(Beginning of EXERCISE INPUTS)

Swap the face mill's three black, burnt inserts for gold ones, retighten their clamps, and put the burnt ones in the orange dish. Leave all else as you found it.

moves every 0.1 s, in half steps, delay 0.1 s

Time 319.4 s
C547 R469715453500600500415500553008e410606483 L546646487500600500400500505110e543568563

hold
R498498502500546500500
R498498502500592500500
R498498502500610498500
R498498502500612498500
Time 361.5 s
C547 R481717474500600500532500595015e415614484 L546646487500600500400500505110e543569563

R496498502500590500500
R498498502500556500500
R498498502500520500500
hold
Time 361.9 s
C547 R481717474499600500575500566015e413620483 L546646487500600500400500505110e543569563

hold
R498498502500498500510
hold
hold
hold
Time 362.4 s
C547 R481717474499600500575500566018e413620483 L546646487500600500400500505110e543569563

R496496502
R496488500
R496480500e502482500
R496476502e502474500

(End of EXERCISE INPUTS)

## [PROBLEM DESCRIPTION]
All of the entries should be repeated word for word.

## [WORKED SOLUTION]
Swap the face mill's three black, burnt inserts for gold ones, retighten their clamps, and put the burnt ones in the orange dish. Leave all else as you found it.

moves every 0.1 s, in half steps, delay 0.1 s

Time 319.4 s
C547 R469715453500600500415500553008e410606483 L546646487500600500400500505110e543568563

hold
R498498502500546500500
R498498502500592500500
R498498502500610498500
R498498502500612498500
Time 361.5 s
C547 R481717474500600500532500595015e415614484 L546646487500600500400500505110e543569563

R496498502500590500500
R498498502500556500500
R498498502500520500500
hold
Time 361.9 s
C547 R481717474499600500575500566015e413620483 L546646487500600500400500505110e543569563

hold
R498498502500498500510
hold
hold
hold
Time 362.4 s
C547 R481717474499600500575500566018e413620483 L546646487500600500400500505110e543569563

R496496502
R496488500
R496480500e502482500
R496476502e502474500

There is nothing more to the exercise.